There are a few plates spinning in the air today as the United States election slides down to a resolution of sorts. I am trying not to watch because once I start, I may not stop and #politicslive will slide to a stop. But Mike Bowers is having fun.
We shall overcomb. Happy election Day #PoliticsLive @mpbowers @gabriellechan pic.twitter.com/hMZdlMaxN1
— Katharine Murphy (@murpharoo) November 8, 2016
Onwards people.
Three (Australian) issues up front:
George Brandis:
The backwash of the opposition-dominated Senate committee, which said – essentially – that the attorney general, George Brandis, was unfit to remain a minister because he failed to consult the former solicitor general Justin Gleeson over a legal direction.
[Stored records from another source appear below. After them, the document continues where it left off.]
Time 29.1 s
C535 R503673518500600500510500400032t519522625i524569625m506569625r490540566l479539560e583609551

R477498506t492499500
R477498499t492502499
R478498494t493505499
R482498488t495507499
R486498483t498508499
Brandis has said he did consult and his defence revolved around the Oxford definition of “consultation”.
Mark Dreyfus has been around this morning calling for Brandis to be sacked.
He’s misled the Senate and, worse than that, he’s now lying about lying because he is pretending that he didn’t mislead the Senate.
Backpacker tax:
Labor’s last-minute support of a Jacqui Lambie proposal to drop the Coalition’s proposed 19% backpacker tax to 10.5% has the government in a spin. The backpacker bills (and associated savings of 95% tax on backpacker superannuation and a $5 increase in the passenger movement charge) have passed the lower house. But they are yet to pass the Senate.
The treasurer, Scott Morrison, said Labor lied about the backpacker tax at the last election because they said they would resolve it in a revenue neutral way. He says a 10.5% tax rate would cost the budget $500m. Agricultural industries – which use backpackers for 25% of their labour – has been crippled by nearly two years of uncertainty.
Morrison said not us, your honour.
He said backpacker numbers had falling since 2012 – by 35,000 – well before Tony Abbott proposed a 32.5% tax in the 2015 budget. That’s why he was using some of the tax increase to pay for a tourism marketing campaign.
[Labor] want to give a bigger tax cut to foreign workers and ask Australians to pay for it.
Morrison said a lower rate would also give growers a greater disincentive to employ locals.
Lifetime ban on travel to Australia for asylum seekers on Manus and Nauru:
The government’s plans will be debated in the lower house but, with Labor and the Greens voting against the bill, it is all in the hands of the crossbenchers. The government needs 8 out of 10.
Senator Nick Xenophon is one who is crucial given he holds three votes.
I’ve got to say at this stage I think it’s pretty touch and go as to whether this legislation gets through. It’s a conscience issue for the team and I respect that.
The Xenophones will not vote as a block. The government needs at least one of them.